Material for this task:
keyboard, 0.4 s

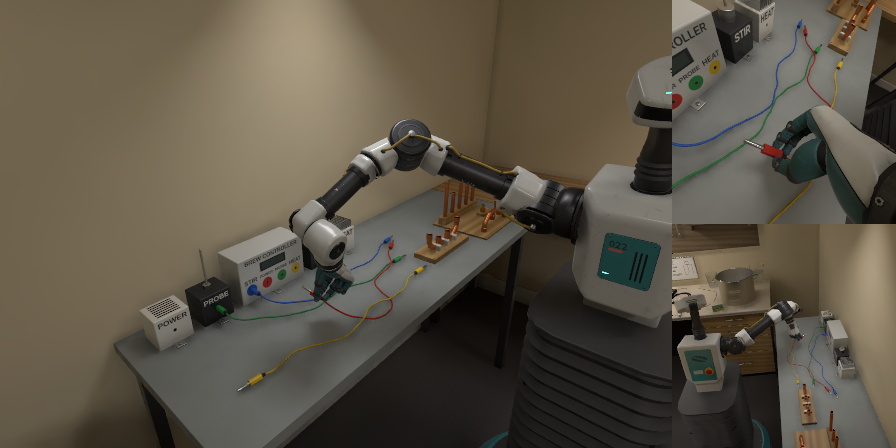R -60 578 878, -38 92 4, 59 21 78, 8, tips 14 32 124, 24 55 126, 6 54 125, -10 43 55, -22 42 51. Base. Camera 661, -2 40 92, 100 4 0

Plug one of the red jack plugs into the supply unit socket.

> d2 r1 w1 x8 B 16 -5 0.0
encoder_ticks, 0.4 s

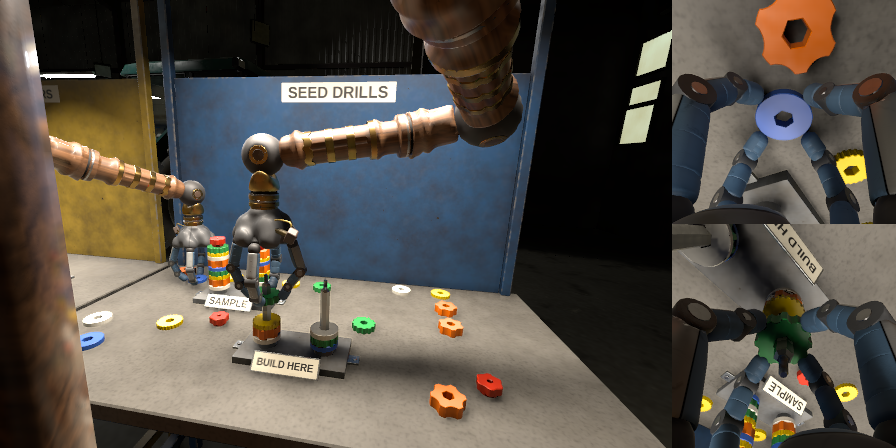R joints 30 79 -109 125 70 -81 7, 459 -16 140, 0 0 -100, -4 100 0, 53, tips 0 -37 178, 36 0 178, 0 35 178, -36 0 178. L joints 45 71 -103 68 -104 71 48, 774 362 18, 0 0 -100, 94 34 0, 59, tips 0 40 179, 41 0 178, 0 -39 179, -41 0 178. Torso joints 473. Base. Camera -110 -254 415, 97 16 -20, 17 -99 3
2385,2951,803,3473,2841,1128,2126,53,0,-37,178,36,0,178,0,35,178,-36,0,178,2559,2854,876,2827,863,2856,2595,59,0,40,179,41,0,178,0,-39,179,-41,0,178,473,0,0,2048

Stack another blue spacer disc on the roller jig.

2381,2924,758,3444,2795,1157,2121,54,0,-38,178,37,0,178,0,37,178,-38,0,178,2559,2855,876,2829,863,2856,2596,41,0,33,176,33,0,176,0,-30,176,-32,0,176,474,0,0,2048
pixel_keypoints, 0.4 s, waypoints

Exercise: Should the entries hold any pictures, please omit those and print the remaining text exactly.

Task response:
keyboard, 0.4 s

R -60 578 878, -38 92 4, 59 21 78, 8, tips 14 32 124, 24 55 126, 6 54 125, -10 43 55, -22 42 51. Base. Camera 661, -2 40 92, 100 4 0

Plug one of the red jack plugs into the supply unit socket.

> d2 r1 w1 x8 B 16 -5 0.0
encoder_ticks, 0.4 s

R joints 30 79 -109 125 70 -81 7, 459 -16 140, 0 0 -100, -4 100 0, 53, tips 0 -37 178, 36 0 178, 0 35 178, -36 0 178. L joints 45 71 -103 68 -104 71 48, 774 362 18, 0 0 -100, 94 34 0, 59, tips 0 40 179, 41 0 178, 0 -39 179, -41 0 178. Torso joints 473. Base. Camera -110 -254 415, 97 16 -20, 17 -99 3
2385,2951,803,3473,2841,1128,2126,53,0,-37,178,36,0,178,0,35,178,-36,0,178,2559,2854,876,2827,863,2856,2595,59,0,40,179,41,0,178,0,-39,179,-41,0,178,473,0,0,2048

Stack another blue spacer disc on the roller jig.

2381,2924,758,3444,2795,1157,2121,54,0,-38,178,37,0,178,0,37,178,-38,0,178,2559,2855,876,2829,863,2856,2596,41,0,33,176,33,0,176,0,-30,176,-32,0,176,474,0,0,2048
pixel_keypoints, 0.4 s, waypoints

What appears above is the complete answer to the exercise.